Follow your instincts on what you think your family needs and not what others expect. They are the best tool you have as a parent!

13 Comments

  1. A mother’s instinct is never wrong. I felt the same way when my youngest was a baby … something is wrong. That must have been some tough times but the important thing is now you know and you can do what is best for your son!

    1. Absolutely. It was some long years until we figured it out and started getting him the help he needed with OT. But he’s 8 now and doing great.

    2. It’s difficult to accept that these instincts are NEVER wrong. If all mothers’ instincts were correct there would be a lot less dysfunction and kids and families running a muck. As parents we’re all fallible and make plenty of mistakes. We “listen” to our kids and learn what they need as individuals, but these things are learned as we get to know our kids; they’re not really instincts. The author was very attentive and, though she may not have known why she did it or how she learned what to try, she learned what to do and what not to do. I don’t mean to split hairs, but words are important. I feel that it is a mistake to just blindly follow our first thought. If there was never a wrong instinct then those horrid shaken baby instructional videos wouldn’t exist. Every childis an individual and needs to be parented accordingly.

  2. I actually got chills reading this as I SO relate. I remember my two wise, experienced aunts on separate occasions handing G back to me with chagrined looks on their faces because they couldn’t get him to stop crying…
    Otoh, he sure got out of diapers early (to avoid that Feeling).
    Laughing/crying,

    1. Awww. Thanks. Yep, people just didn’t understand what was going on.. and didn’t necessarily believe something was going on either.

    2. Re-reading this years later with the same experience.

      Thanks for the reminder that our instincts MATTER.

      Love,
      Full Spectrum Mama

      1. Oh my YES! I still listen to my instincts — and the difference is now when I feel that my instincts are taking me into a different direction, I’m not afraid to speak up.

  3. A mother’s instincts are an invaluable asset. So many times I’d been told how I need to reinforce parenting or it’s just a phase. But deep down I knew that there was something extraordinary about my child that no one else could see. Thanks!

    1. It’s crazy how people so easily brushed off what we were experiencing or minimized our feelings. How wonderful it would be if people validated what mothers were feelings, high needs kids or not.

  4. I think that, too often, we downplay our maternal instincts, which is a huge mistake.
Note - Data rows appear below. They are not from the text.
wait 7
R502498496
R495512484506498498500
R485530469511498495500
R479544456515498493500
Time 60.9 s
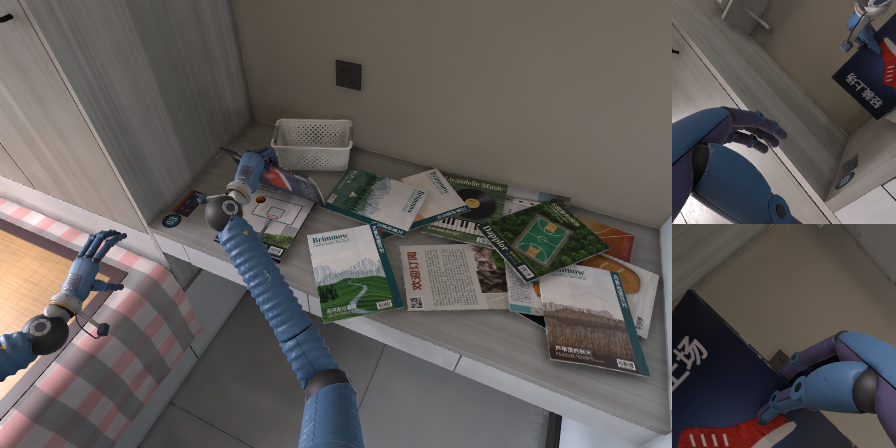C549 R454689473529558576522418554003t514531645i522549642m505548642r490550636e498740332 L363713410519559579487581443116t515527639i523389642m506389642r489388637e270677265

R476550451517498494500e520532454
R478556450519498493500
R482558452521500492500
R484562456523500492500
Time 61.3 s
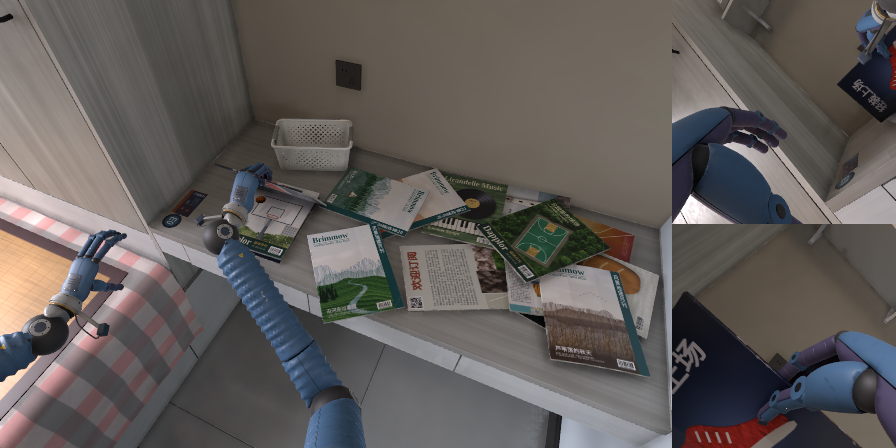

We rely heavily on the “experts”, who have spent much less time with our children than we have, to make decisions for our children. I think that, deep down, even if we don’t have the education and training, we instinctively know what our children need and just need to find our conviction within to advocate on our child’s behalf.
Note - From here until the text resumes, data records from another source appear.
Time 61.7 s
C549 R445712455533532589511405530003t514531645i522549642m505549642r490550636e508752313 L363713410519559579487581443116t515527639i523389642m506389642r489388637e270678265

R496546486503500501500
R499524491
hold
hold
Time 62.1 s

    1. I completely agree! Experts can give us ideas but we are the ones in the trenches with our kids and often just “know” what they need.

  5. I agree that a parental instinct is best–but add to that if you find later that something in your instinct was off course, DON’T blame yourself. You have to go with your gut because it’s right about 99.9% of the time. For the once in a while when you’re off, learn, forgive yourself and move on. The rest of the time, you’re still right.